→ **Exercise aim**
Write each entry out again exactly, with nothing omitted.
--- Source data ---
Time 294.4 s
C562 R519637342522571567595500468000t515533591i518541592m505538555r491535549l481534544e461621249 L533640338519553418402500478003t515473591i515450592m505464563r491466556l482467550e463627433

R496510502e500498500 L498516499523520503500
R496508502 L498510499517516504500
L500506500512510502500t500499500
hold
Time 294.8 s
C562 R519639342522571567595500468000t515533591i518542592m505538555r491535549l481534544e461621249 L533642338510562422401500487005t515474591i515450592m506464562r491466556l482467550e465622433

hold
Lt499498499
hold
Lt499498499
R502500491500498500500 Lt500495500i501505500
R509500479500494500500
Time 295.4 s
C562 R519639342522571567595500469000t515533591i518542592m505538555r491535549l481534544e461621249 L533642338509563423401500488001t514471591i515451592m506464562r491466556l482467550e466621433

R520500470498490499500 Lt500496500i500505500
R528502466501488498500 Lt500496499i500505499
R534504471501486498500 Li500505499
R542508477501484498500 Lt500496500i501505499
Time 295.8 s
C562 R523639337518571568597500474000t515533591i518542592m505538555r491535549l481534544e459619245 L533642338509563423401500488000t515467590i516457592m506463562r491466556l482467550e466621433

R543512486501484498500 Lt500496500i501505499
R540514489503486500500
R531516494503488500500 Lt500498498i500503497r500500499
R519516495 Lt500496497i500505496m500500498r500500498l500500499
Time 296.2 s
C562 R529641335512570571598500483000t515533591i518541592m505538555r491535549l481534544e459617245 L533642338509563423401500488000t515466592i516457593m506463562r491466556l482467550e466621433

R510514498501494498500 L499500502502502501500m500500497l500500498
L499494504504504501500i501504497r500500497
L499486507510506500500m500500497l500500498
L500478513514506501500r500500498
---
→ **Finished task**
Time 294.4 s
C562 R519637342522571567595500468000t515533591i518541592m505538555r491535549l481534544e461621249 L533640338519553418402500478003t515473591i515450592m505464563r491466556l482467550e463627433

R496510502e500498500 L498516499523520503500
R496508502 L498510499517516504500
L500506500512510502500t500499500
hold
Time 294.8 s
C562 R519639342522571567595500468000t515533591i518542592m505538555r491535549l481534544e461621249 L533642338510562422401500487005t515474591i515450592m506464562r491466556l482467550e465622433

hold
Lt499498499
hold
Lt499498499
R502500491500498500500 Lt500495500i501505500
R509500479500494500500
Time 295.4 s
C562 R519639342522571567595500469000t515533591i518542592m505538555r491535549l481534544e461621249 L533642338509563423401500488001t514471591i515451592m506464562r491466556l482467550e466621433

R520500470498490499500 Lt500496500i500505500
R528502466501488498500 Lt500496499i500505499
R534504471501486498500 Li500505499
R542508477501484498500 Lt500496500i501505499
Time 295.8 s
C562 R523639337518571568597500474000t515533591i518542592m505538555r491535549l481534544e459619245 L533642338509563423401500488000t515467590i516457592m506463562r491466556l482467550e466621433

R543512486501484498500 Lt500496500i501505499
R540514489503486500500
R531516494503488500500 Lt500498498i500503497r500500499
R519516495 Lt500496497i500505496m500500498r500500498l500500499
Time 296.2 s
C562 R529641335512570571598500483000t515533591i518541592m505538555r491535549l481534544e459617245 L533642338509563423401500488000t515466592i516457593m506463562r491466556l482467550e466621433

R510514498501494498500 L499500502502502501500m500500497l500500498
L499494504504504501500i501504497r500500497
L499486507510506500500m500500497l500500498
L500478513514506501500r500500498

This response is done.